Para o setor de marketing, o uso de dados para publicidade e personalização de campanhas será escrutinado com maior rigor. A decisão da ANPD contra a Meta serve como um precedente importante, indicando que o treinamento de modelos de IA com dados pessoais requer atenção especial à base legal e aos direitos dos titulares. Empresas que dependem de dados de clientes para estratégias de CRM e performance de marketing precisarão garantir que a coleta, o tratamento e o compartilhamento desses dados estejam em total conformidade com a LGPD.

No setor financeiro, a LGPD continua a ser um pilar fundamental, especialmente com o avanço do Open Finance. A troca de dados entre instituições financeiras, embora regulada por normativos específicos, deve sempre observar os princípios e requisitos da LGPD, garantindo a privacidade e a segurança das informações dos clientes. A fiscalização mais ativa da ANPD pode levar a revisões nos protocolos de compartilhamento de dados e na gestão de consentimentos.

Para o setor de tecnologia, a conformidade da infraestrutura de dados e dos softwares utilizados passa a ser ainda mais crítica. A implementação de medidas de segurança robustas, a realização de avaliações de impacto à proteção de dados e a garantia de que os sistemas suportam os direitos dos titulares (acesso, correção, exclusão) são investimentos essenciais para mitigar riscos.

O acordo de equivalência com a União Europeia, por sua vez, é um facilitador para empresas brasileiras que buscam expandir ou manter operações no bloco europeu. No entanto, essa facilitação vem com a expectativa de que a conformidade com a LGPD seja mantida em alto nível, pois qualquer falha pode impactar negativamente a reputação e a capacidade de operar internacionalmente.
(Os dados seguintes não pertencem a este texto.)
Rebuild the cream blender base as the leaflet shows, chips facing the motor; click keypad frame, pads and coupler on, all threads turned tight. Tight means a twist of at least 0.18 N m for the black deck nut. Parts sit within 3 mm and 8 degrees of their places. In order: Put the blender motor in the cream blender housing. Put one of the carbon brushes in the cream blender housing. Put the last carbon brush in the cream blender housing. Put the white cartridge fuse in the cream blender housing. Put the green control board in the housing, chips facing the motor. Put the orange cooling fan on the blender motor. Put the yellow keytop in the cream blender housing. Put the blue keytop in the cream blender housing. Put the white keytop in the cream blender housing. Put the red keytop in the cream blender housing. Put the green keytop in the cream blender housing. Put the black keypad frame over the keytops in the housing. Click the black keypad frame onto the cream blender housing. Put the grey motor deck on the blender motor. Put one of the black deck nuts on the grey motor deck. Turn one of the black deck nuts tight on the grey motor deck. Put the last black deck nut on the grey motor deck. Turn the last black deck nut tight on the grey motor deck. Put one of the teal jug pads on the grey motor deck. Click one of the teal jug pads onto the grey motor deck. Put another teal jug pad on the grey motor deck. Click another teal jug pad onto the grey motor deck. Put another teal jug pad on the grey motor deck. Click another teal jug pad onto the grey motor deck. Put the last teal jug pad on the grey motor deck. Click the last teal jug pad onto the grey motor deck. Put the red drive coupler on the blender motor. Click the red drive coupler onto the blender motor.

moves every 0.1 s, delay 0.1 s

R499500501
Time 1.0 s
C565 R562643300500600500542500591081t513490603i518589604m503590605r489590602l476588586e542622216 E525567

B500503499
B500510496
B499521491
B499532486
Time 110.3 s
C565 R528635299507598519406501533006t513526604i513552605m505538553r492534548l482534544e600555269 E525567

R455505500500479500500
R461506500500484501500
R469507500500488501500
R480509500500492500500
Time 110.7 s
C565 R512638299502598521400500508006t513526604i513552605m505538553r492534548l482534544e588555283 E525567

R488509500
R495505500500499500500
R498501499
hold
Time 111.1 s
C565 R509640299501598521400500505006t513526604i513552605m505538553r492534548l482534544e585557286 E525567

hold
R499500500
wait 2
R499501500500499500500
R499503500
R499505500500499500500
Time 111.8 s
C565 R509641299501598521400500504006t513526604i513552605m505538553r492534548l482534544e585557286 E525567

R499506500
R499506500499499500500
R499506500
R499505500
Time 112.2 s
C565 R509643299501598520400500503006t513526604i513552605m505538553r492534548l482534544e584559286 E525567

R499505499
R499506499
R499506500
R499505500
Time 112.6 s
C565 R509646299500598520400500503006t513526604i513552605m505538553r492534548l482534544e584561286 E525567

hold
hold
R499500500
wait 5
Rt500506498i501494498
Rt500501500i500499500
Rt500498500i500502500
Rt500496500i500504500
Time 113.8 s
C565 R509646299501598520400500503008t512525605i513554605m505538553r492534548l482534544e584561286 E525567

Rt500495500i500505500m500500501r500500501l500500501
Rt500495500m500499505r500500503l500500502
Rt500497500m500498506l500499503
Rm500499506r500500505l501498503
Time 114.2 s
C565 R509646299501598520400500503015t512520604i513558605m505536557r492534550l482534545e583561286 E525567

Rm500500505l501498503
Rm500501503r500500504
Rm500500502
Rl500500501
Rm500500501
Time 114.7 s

O que monitorar e próximos passos

Empresas devem monitorar continuamente as novas diretrizes e interpretações da ANPD, que podem surgir em forma de regulamentos adicionais, guias ou decisões em casos específicos. Acompanhar os precedentes de fiscalização será crucial para entender a aplicação prática da LGPD.

É fundamental investir na capacitação e na estrutura do Encarregado de Dados (DPO), garantindo que este profissional tenha os recursos e a autonomia necessários para desempenhar suas funções. Auditorias regulares de conformidade, tanto internas quanto externas, devem ser realizadas para identificar e corrigir eventuais lacunas nas políticas e processos de proteção de dados. A revisão e atualização dos termos de uso, políticas de privacidade e mecanismos de consentimento são passos imediatos e necessários.

Em um cenário onde a proteção de dados se torna cada vez mais um diferencial competitivo e um requisito para operar globalmente, a proatividade na conformidade com a LGPD não é apenas uma obrigação legal, mas uma estratégia de negócio essencial.